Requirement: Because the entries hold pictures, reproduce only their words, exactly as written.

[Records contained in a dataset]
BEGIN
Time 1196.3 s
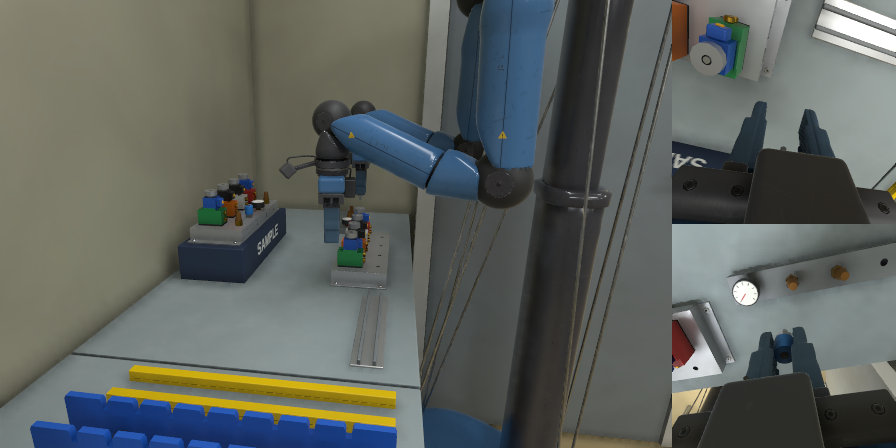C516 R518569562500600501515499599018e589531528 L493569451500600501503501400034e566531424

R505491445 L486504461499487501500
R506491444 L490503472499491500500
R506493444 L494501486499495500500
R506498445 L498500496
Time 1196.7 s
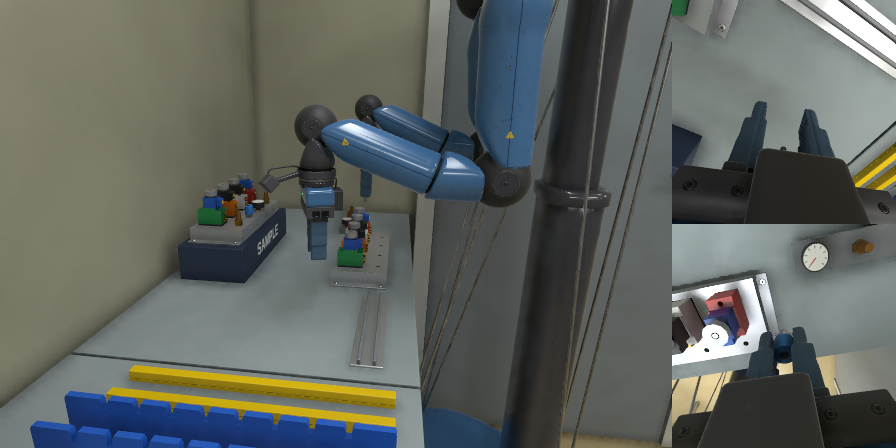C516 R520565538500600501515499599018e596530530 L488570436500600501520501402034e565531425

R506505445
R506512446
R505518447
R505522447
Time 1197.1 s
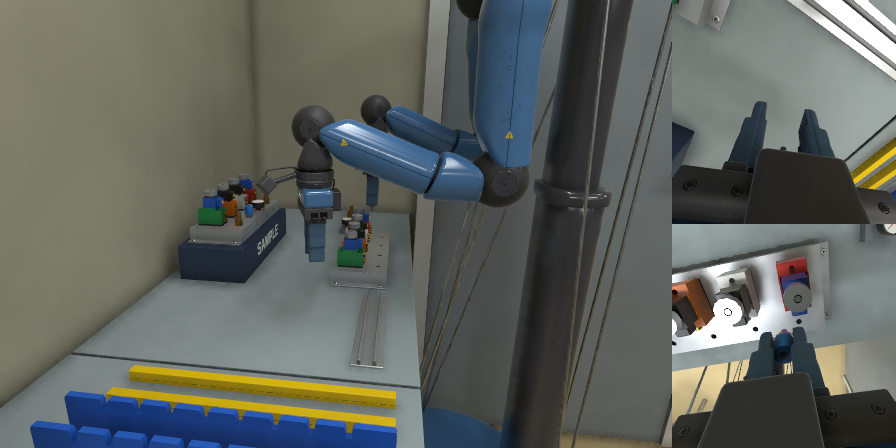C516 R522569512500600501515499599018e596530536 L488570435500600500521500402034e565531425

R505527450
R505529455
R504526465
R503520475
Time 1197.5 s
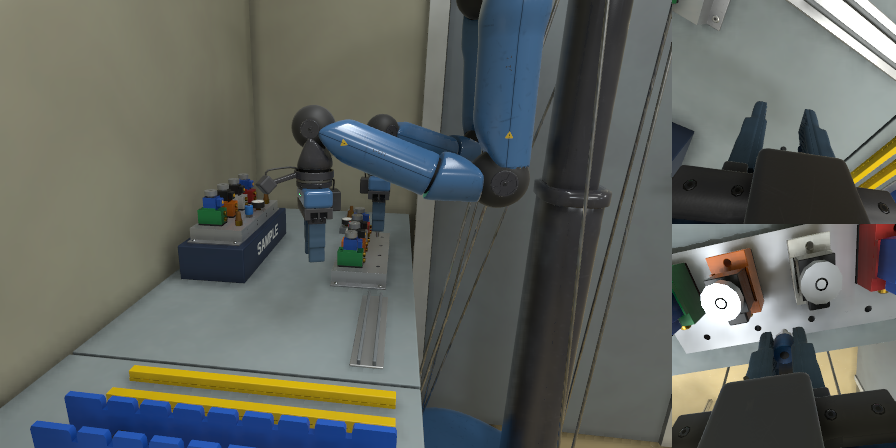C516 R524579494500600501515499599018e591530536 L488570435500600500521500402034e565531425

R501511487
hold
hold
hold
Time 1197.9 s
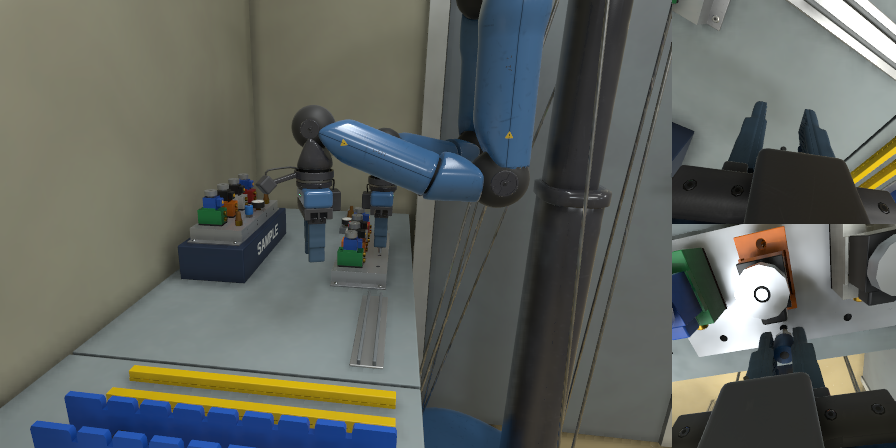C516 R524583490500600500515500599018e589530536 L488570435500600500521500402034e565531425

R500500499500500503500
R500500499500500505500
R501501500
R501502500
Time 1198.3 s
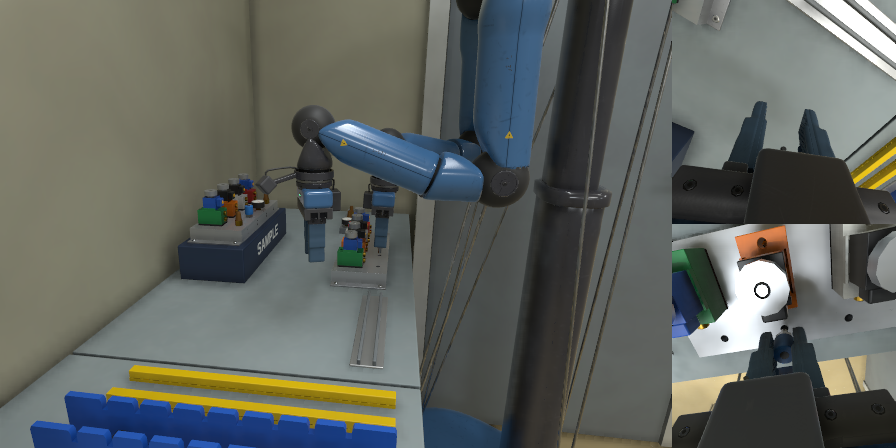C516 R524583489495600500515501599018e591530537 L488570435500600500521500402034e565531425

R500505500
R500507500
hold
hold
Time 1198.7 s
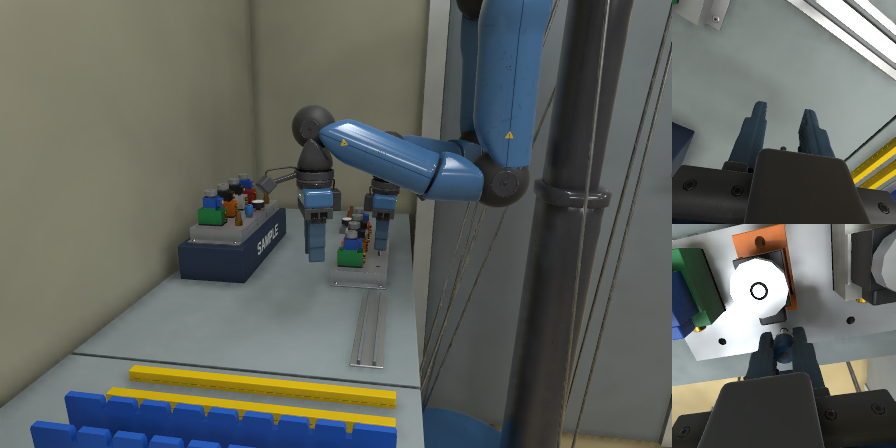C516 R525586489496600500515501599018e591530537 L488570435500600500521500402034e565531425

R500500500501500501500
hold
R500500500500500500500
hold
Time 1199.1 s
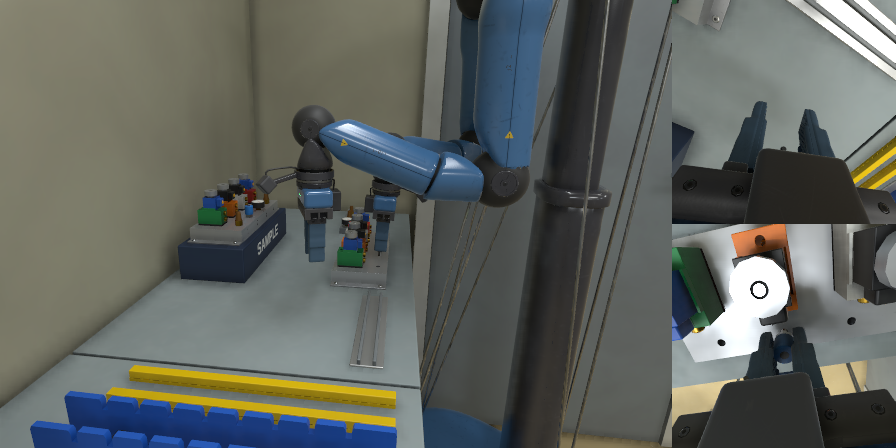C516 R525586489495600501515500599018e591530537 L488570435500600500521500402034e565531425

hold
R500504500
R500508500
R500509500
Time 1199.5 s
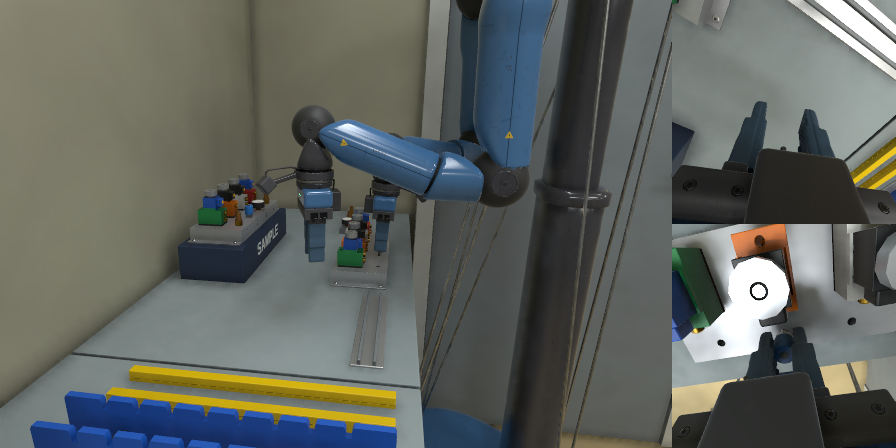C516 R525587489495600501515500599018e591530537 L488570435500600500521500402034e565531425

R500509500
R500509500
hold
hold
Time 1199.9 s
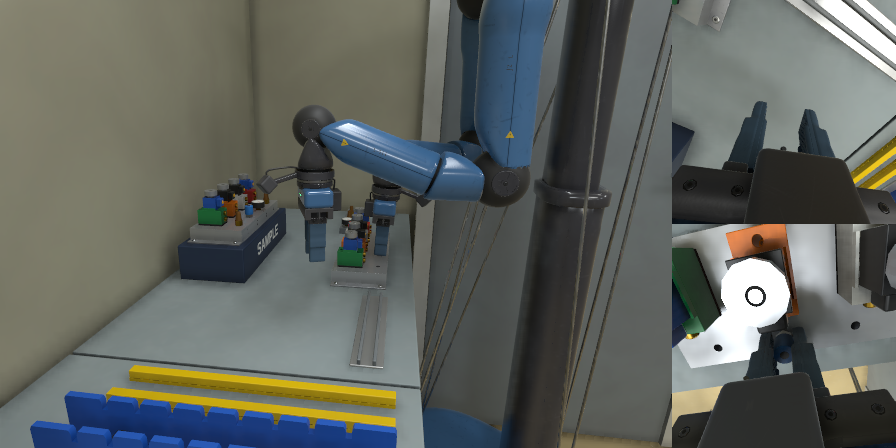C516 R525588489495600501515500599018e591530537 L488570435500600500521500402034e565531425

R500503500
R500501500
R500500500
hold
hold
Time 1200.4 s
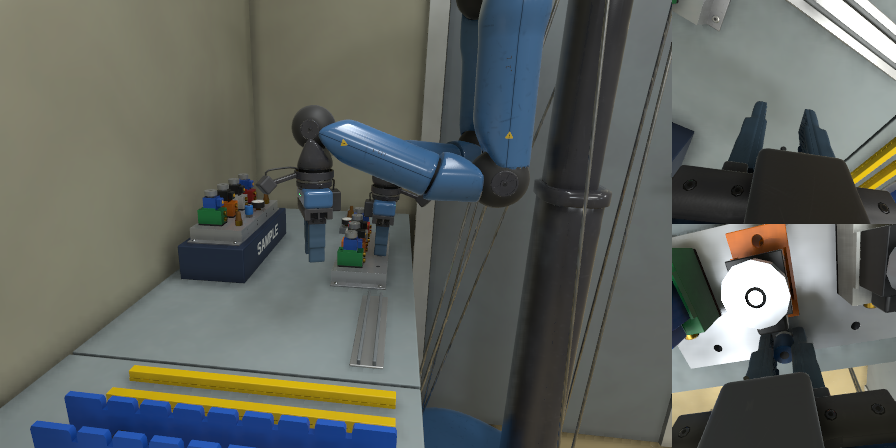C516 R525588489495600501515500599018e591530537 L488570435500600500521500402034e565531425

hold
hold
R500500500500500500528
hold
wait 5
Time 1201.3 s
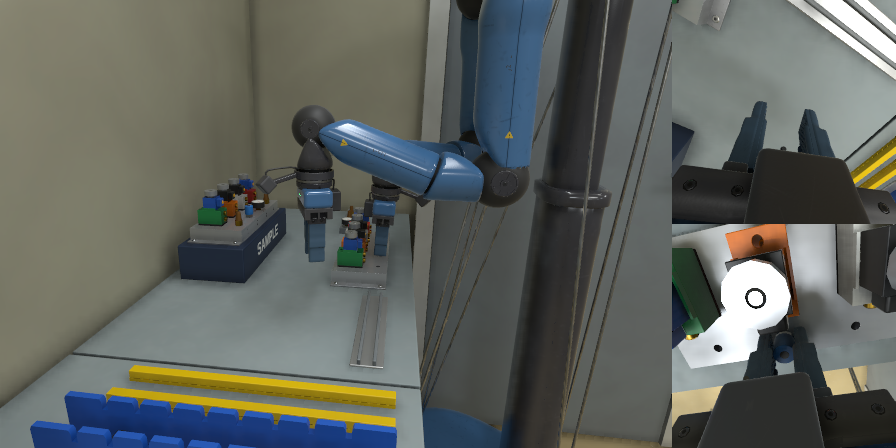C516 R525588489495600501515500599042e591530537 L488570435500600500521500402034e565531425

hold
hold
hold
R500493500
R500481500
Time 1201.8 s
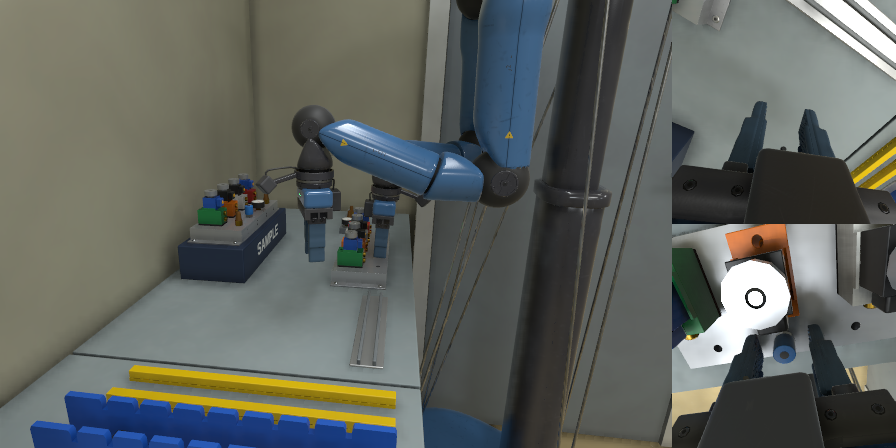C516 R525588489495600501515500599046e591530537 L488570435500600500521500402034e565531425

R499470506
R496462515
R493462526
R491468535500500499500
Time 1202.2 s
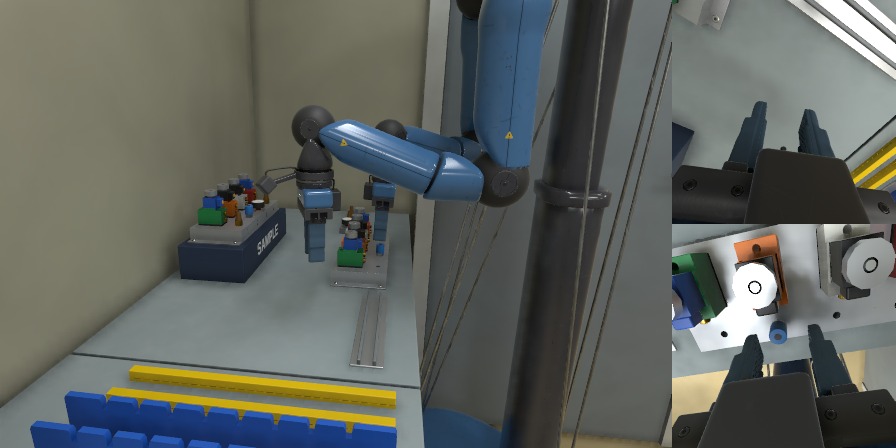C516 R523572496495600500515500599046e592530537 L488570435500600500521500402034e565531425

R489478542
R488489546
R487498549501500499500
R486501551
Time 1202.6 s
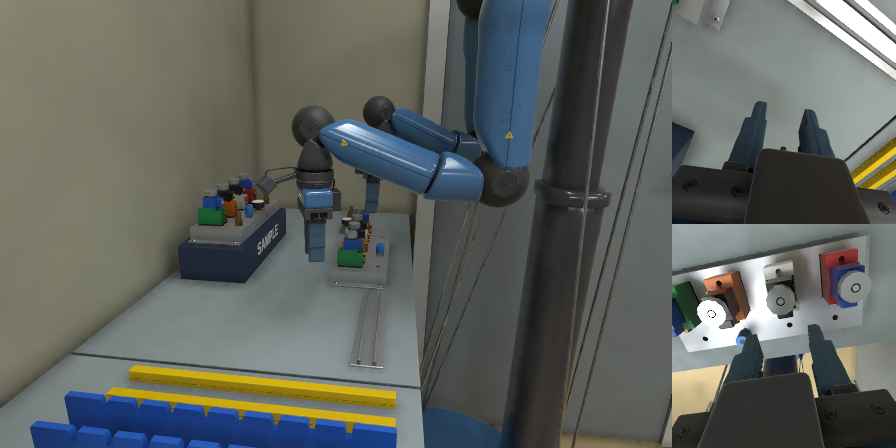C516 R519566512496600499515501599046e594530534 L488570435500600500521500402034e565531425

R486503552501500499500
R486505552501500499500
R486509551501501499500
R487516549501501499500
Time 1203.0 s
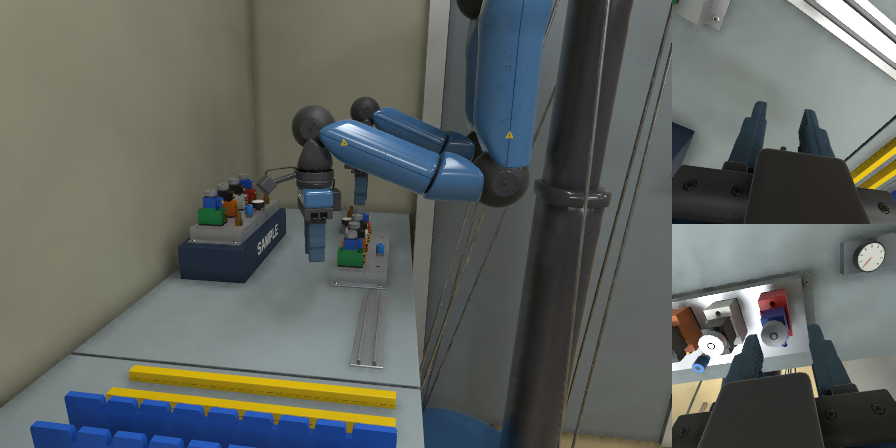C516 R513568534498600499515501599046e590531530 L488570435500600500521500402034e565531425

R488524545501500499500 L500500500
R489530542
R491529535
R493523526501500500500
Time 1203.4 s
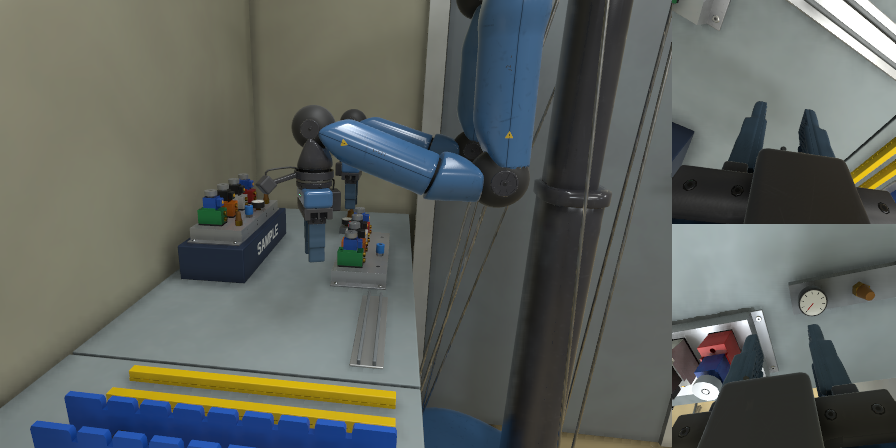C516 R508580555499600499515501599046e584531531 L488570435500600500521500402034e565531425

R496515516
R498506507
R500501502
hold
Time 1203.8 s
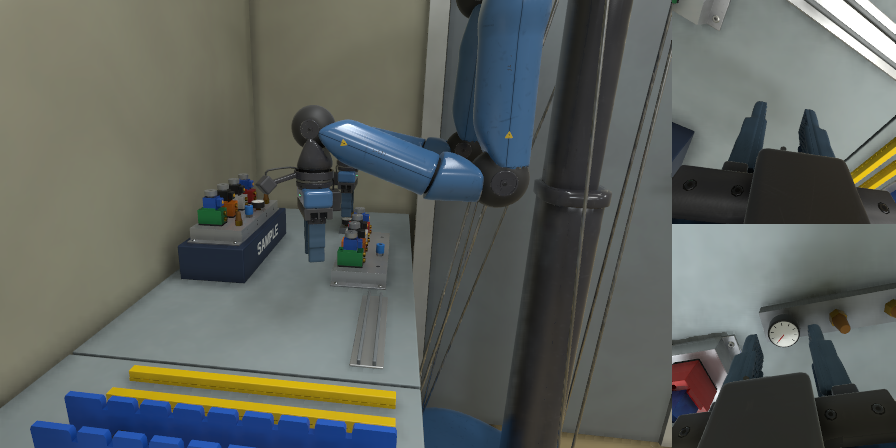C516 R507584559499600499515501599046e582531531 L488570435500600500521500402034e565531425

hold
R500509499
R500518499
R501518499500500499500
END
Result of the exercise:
Time 1196.3 s
C516 R518569562500600501515499599018e589531528 L493569451500600501503501400034e566531424

R505491445 L486504461499487501500
R506491444 L490503472499491500500
R506493444 L494501486499495500500
R506498445 L498500496
Time 1196.7 s
C516 R520565538500600501515499599018e596530530 L488570436500600501520501402034e565531425

R506505445
R506512446
R505518447
R505522447
Time 1197.1 s
C516 R522569512500600501515499599018e596530536 L488570435500600500521500402034e565531425

R505527450
R505529455
R504526465
R503520475
Time 1197.5 s
C516 R524579494500600501515499599018e591530536 L488570435500600500521500402034e565531425

R501511487
hold
hold
hold
Time 1197.9 s
C516 R524583490500600500515500599018e589530536 L488570435500600500521500402034e565531425

R500500499500500503500
R500500499500500505500
R501501500
R501502500
Time 1198.3 s
C516 R524583489495600500515501599018e591530537 L488570435500600500521500402034e565531425

R500505500
R500507500
hold
hold
Time 1198.7 s
C516 R525586489496600500515501599018e591530537 L488570435500600500521500402034e565531425

R500500500501500501500
hold
R500500500500500500500
hold
Time 1199.1 s
C516 R525586489495600501515500599018e591530537 L488570435500600500521500402034e565531425

hold
R500504500
R500508500
R500509500
Time 1199.5 s
C516 R525587489495600501515500599018e591530537 L488570435500600500521500402034e565531425

R500509500
R500509500
hold
hold
Time 1199.9 s
C516 R525588489495600501515500599018e591530537 L488570435500600500521500402034e565531425

R500503500
R500501500
R500500500
hold
hold
Time 1200.4 s
C516 R525588489495600501515500599018e591530537 L488570435500600500521500402034e565531425

hold
hold
R500500500500500500528
hold
wait 5
Time 1201.3 s
C516 R525588489495600501515500599042e591530537 L488570435500600500521500402034e565531425

hold
hold
hold
R500493500
R500481500
Time 1201.8 s
C516 R525588489495600501515500599046e591530537 L488570435500600500521500402034e565531425

R499470506
R496462515
R493462526
R491468535500500499500
Time 1202.2 s
C516 R523572496495600500515500599046e592530537 L488570435500600500521500402034e565531425

R489478542
R488489546
R487498549501500499500
R486501551
Time 1202.6 s
C516 R519566512496600499515501599046e594530534 L488570435500600500521500402034e565531425

R486503552501500499500
R486505552501500499500
R486509551501501499500
R487516549501501499500
Time 1203.0 s
C516 R513568534498600499515501599046e590531530 L488570435500600500521500402034e565531425

R488524545501500499500 L500500500
R489530542
R491529535
R493523526501500500500
Time 1203.4 s
C516 R508580555499600499515501599046e584531531 L488570435500600500521500402034e565531425

R496515516
R498506507
R500501502
hold
Time 1203.8 s
C516 R507584559499600499515501599046e582531531 L488570435500600500521500402034e565531425

hold
R500509499
R500518499
R501518499500500499500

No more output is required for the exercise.